Том 3. Собор Парижской Богоматери

22
18
20
22
24
26
28
30

— Завтра.

Она уже радостно подняла голову, но тут голова ее тяжело упала на грудь.

— О, как долго ждать! — пробормотала она. — Что им стоило сделать это сегодня?

— Значит, вам очень плохо? — помолчав, спросил священник.

— Мне так холодно! — молвила она.

Она обхватила руками ступни своих ног, — привычное движение бедняков, страдающих от холода, его мы заметили и у затворницы Роландовой башни, зубы у нее стучали.

Священник из-под своего капюшона, казалось, разглядывал склеп.

— Без света! Без огня! В воде! Это ужасно!

— Да, — ответила она с тем изумленным видом, который придало ей несчастье. — День сияет для всех. Отчего же мне дана только ночь?

— Знаете ли вы, — после нового молчания спросил священник, — почему вы здесь находитесь?

— Кажется, знала, — ответила она, проводя исхудавшим пальчиком по лбу, словно стараясь помочь своей памяти, — но теперь забыла.

Вдруг она расплакалась, как дитя.

— Мне так хочется уйти отсюда! Мне холодно, мне страшно. Какие-то звери ползают по моему телу.

— Хорошо, следуйте за мной.

Священник взял ее за руку. Несчастная продрогла до костей, и все же рука священника показалась ей холодной.

— О! — прошептала она. — Это ледяная рука смерти. Кто вы?

Священник откинул капюшон. Перед нею было зловещее лицо, которое так давно преследовало ее, голова демона, которая возникла над головой ее обожаемого Феба у старухи Фалурдель, глаза, которые она видела в последний раз горящими около кинжала.

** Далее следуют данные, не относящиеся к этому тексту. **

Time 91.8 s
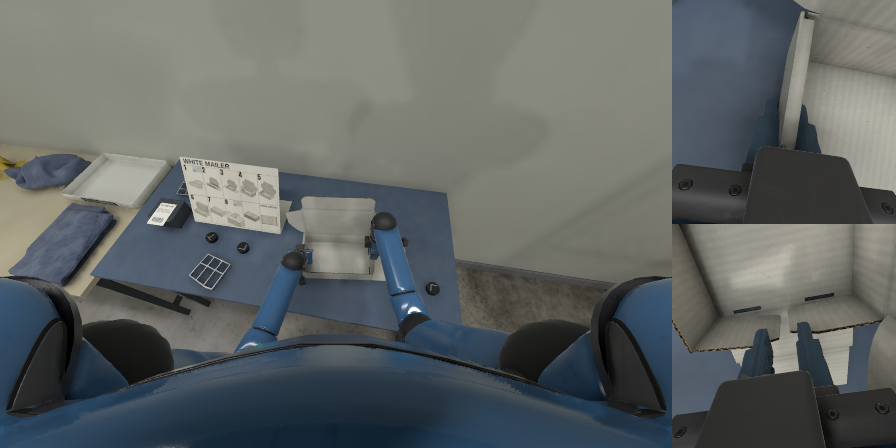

Появление этого человека, всегда столь роковое для нее, толкавшее ее от несчастья к несчастью вплоть до пытки, вывело ее из оцепенения. Ей показалось, что плотная завеса, нависшая над ее памятью, разорвалась. Все подробности ее заключения, от ночной сцены у Фалурдель и до приговора, вынесенного в Турнельской башне, сразу всплыли в ее памяти — не спутанные и смутные, как до сей поры, а четкие, яркие, резкие, трепещущие, ужасные. Эти воспоминания, почти изглаженные, почти стертые безмерным страданием, ожили близ этой мрачной фигуры подобно тому, как близ огня отчетливо выступают на белой бумаге невидимые слова, начертанные симпатическими чернилами. Ей показалось, что вскрылись все ее сердечные раны и вновь засочились кровью.

— А! — воскликнула она, вздрогнув и закрыв руками глаза. — Это тот священник!

Сразу онемев, она бессильно уронила руки, низко опустила голову и, вся дрожа, уставила глаза в пол.